Facing a potential threat to her leadership over the recently finalized Brexit negotiations, Theresa May’s government climbed down on other brewing controversies. Culture Secretary Jeremy Wright said of Theresa May’s climbdown, “The government has listened and will now implement the reduction in April 2019.”

In a further blow for the UK gambling industry, Jeremy Wright said the government also would bring forward the implementation date for the Remote Gaming Duty — an additional tax on remote gaming revenues — to make up the expected deficit to the treasury if the FOBT revenues were reduced.

The imposition of a new remote gaming tax on top of the significant loss of FOBT revenues is a pair of body blows to companies like William Hill and Ladbrokes. Most of the top UK-facing gaming operators had complained they needed the lengthier implementation time-frame to divert resources and prepare for a new financial picture.

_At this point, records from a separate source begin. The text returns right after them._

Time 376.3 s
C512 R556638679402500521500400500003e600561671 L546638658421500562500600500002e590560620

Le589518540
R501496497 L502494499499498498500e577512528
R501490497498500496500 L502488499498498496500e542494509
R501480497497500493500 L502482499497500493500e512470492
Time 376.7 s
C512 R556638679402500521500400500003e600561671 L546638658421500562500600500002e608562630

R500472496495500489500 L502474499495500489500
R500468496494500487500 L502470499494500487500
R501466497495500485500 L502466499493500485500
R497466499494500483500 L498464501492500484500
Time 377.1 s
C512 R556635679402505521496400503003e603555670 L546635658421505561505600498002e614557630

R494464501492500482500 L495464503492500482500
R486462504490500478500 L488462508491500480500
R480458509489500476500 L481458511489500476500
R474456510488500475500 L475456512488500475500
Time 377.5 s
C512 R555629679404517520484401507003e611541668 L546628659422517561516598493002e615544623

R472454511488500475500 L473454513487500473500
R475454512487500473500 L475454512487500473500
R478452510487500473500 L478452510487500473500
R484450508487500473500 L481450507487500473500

UK Gaming Companies Reeling

Already, it had been predicted that the FOBT law and the Remote Gaming Duty would force a new period of consolidation in the British gaming industry. When the Point-of-Consumption Tax was implemented in 2014 and 2015, a wave of buyouts and mergers happened in the UK gaming industry.

Several companies have switched their focus to foreign markets. For instance, William Hill famously said it would focus more effort on expanding operations in the United States, due to the expansion of sports betting there and the increased taxation and regulations in the United Kingdom.

For her part, Tracey Crouch welcomed the new policies, saying that “common sense” had prevailed in the debate on fixed-odds betting terminals. FOBTs are the most controversial form of betting in the United Kingdom at this time, as Labour MPs and anti-gaming advocates have labeled them the “crack cocaine of gambling.”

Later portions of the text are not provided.